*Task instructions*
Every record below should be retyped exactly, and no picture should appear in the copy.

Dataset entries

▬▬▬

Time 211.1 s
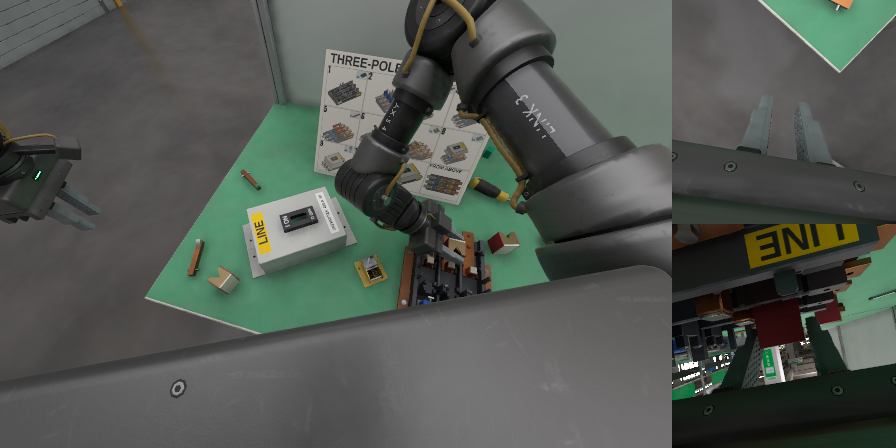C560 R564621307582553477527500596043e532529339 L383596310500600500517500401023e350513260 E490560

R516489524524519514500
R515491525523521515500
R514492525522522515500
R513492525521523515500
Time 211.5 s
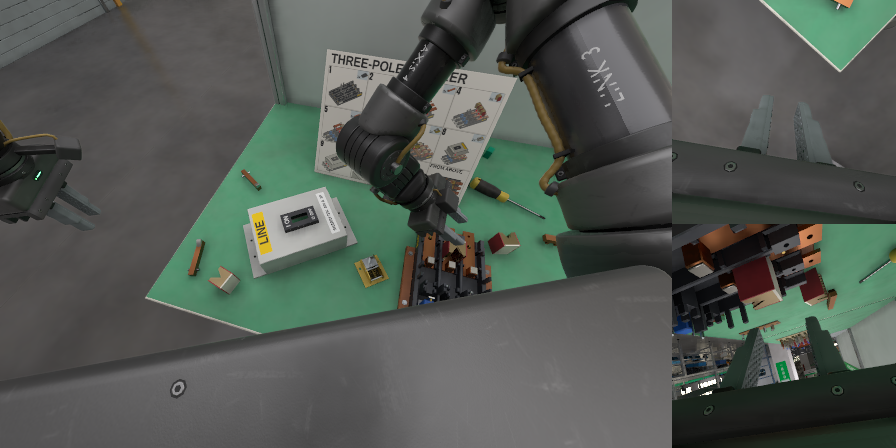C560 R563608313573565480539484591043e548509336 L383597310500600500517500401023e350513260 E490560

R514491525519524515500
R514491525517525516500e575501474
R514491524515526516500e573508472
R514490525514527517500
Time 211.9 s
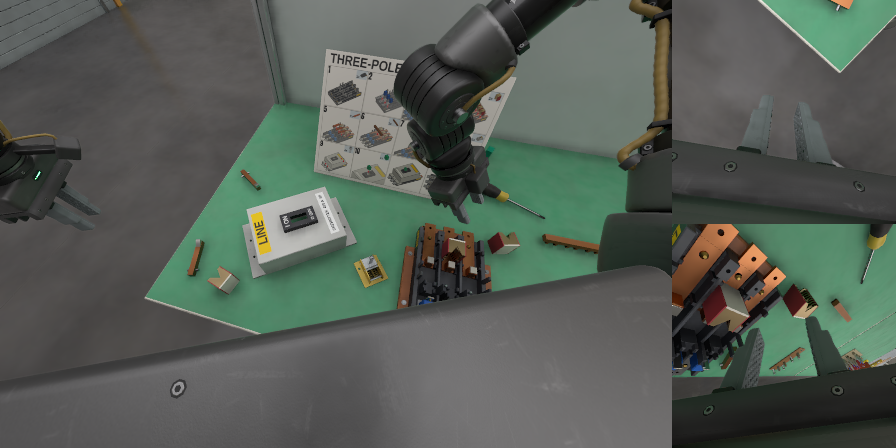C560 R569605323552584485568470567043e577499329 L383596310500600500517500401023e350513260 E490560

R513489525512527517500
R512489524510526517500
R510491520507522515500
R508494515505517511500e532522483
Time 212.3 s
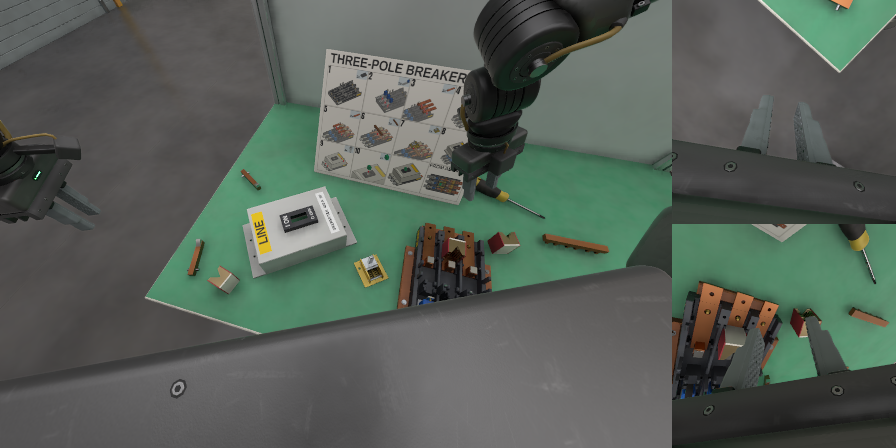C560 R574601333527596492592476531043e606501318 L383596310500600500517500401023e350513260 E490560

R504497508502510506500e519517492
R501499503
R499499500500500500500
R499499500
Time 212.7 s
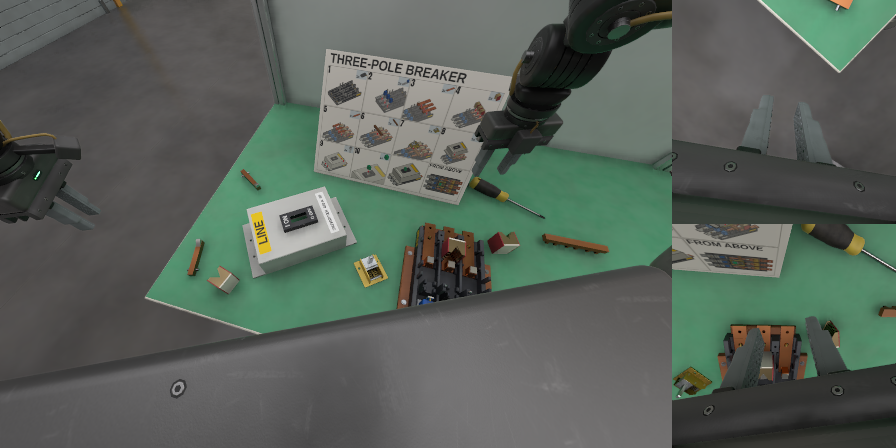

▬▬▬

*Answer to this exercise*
Time 211.1 s
C560 R564621307582553477527500596043e532529339 L383596310500600500517500401023e350513260 E490560

R516489524524519514500
R515491525523521515500
R514492525522522515500
R513492525521523515500
Time 211.5 s
C560 R563608313573565480539484591043e548509336 L383597310500600500517500401023e350513260 E490560

R514491525519524515500
R514491525517525516500e575501474
R514491524515526516500e573508472
R514490525514527517500
Time 211.9 s
C560 R569605323552584485568470567043e577499329 L383596310500600500517500401023e350513260 E490560

R513489525512527517500
R512489524510526517500
R510491520507522515500
R508494515505517511500e532522483
Time 212.3 s
C560 R574601333527596492592476531043e606501318 L383596310500600500517500401023e350513260 E490560

R504497508502510506500e519517492
R501499503
R499499500500500500500
R499499500
Time 212.7 s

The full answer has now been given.